4.      Placing reliance on the evidence of PWs. 3 & 4 the trial  court recorded conviction of the appellant and others, while  directing acquittal of Giluda.  It is to be noted that before PW  3- the deceased persons purportedly made dying declaration  while PW4 was stated to be an eye witness.  The High Court  found that the evidence of PW 3 to be relevant as he is the  person who saw the deceased persons in injured condition and  gave water to them while they were gasping for breath.  So far  as PW 4 is concerned he was related to the deceased persons  and, therefore, the Court analysed his evidence in detail and  found it to be credible.

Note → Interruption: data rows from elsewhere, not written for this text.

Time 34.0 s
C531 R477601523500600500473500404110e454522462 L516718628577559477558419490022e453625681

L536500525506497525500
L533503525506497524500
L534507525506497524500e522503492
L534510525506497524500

5.      In support of the appeal, learned counsel for the  appellant submitted that the evidence of PWs 3 & 4 cannot be  called credible and cogent.  PW 4 was related to the deceased.   There was no reason as to why the deceased would make any  disclosure to PW 3 about the assailants. Further, Section 34  has no application. Learned counsel for the State supported  the judgment.  

6.      There is no proposition in law that relatives are to be  treated as untruthful witnesses. On the contrary, reason has  to be shown when a plea of partiality is raised to show that the  witnesses had reason to shield actual culprit and falsely  implicate the accused. No evidence has been led in this regard.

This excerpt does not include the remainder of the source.